Selling for ¥399 RMB (£47.75), this half-height, single-slot card carries a 6nm Navi 24 GPU clocked at 1,512MHz base, if we believe Dell’s data sheet (found below). The card comes with 2GB of 16Gbps GDDR6 running on a 32-bit bus, which translates into 64GB/s of bandwidth, making it the understandably slowest of all desktop Radeon 6000 Series. For comparison, the closest card, RX 6400, has a core base clock of 2,039MHz coupled to 4GB of 14Gbps GDDR6 memory on a 64-bit bus, resulting in 112GB/s bandwidth.
Granted, it’s not the best graphics card.

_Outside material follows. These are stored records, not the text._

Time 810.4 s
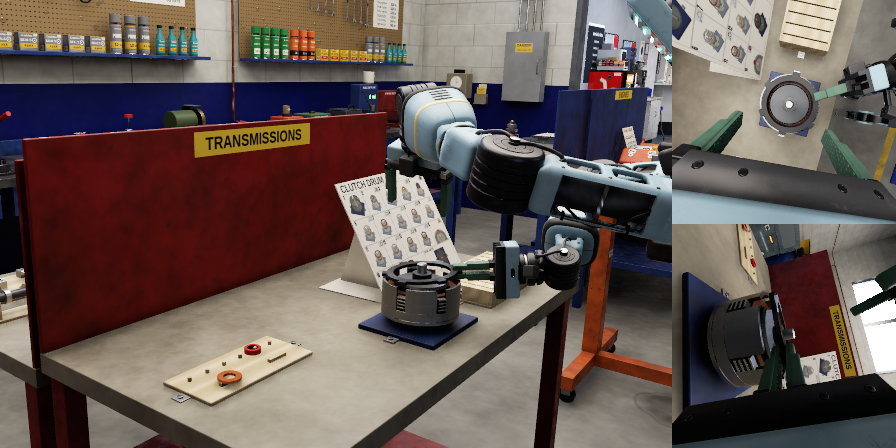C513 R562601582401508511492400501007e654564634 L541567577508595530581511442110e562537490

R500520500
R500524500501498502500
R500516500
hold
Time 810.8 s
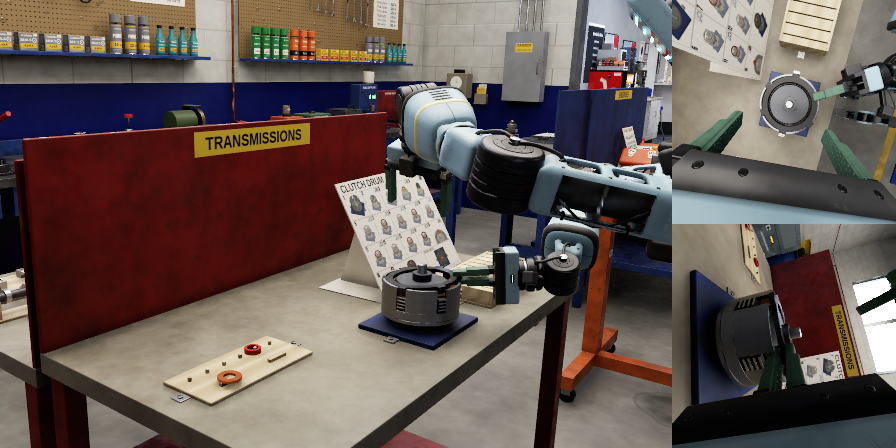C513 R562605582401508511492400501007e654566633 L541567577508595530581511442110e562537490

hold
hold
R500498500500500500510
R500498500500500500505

Still, what the RX 6300 lacks in performance, it gains in limited power consumption, with the card only using 32W, compared with 53W for the RX 6400. This means RX 6300 is completely powered via the PCIe slot. Talking of which, this little one is only wired for PCIe 4.0 x4, though that’s no bad thing as interface bandwidth is a moot point. But as low as its performance may be, this GPU should be capable enough to drive browsers or decode media files. Why not even some very light/retro gaming. Hey, Chess is fun, too, for those into it.

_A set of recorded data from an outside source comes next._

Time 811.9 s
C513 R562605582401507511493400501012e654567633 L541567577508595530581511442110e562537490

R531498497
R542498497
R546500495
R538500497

While this tier of cards won’t even register in gamers’ minds because of their very low performance, for literally hundreds of thousands, if not millions, these basic cards can transform an old dead or scrap-destined machine into a working one that’s useful for small tasks like text editing or emails/communication. Moreover, many countries would gladly take these kinds of basic PCs and repurpose them for education.
Yes, for £47 you may find old cards that are faster, but chances are these are based on old, power-hungry architectures, and if you have a school or business with hundreds of PCs, that quickly adds up. Not to mention that for large operations, buying second-hand cards one by one isn’t feasible.
There’s always a market for a product that’s cheap enough, as is patently the case here. No word on whether RX 6300 will reach western retail shores anytime soon. Perhaps it will remain an OEM-only product for big builders such as Dell.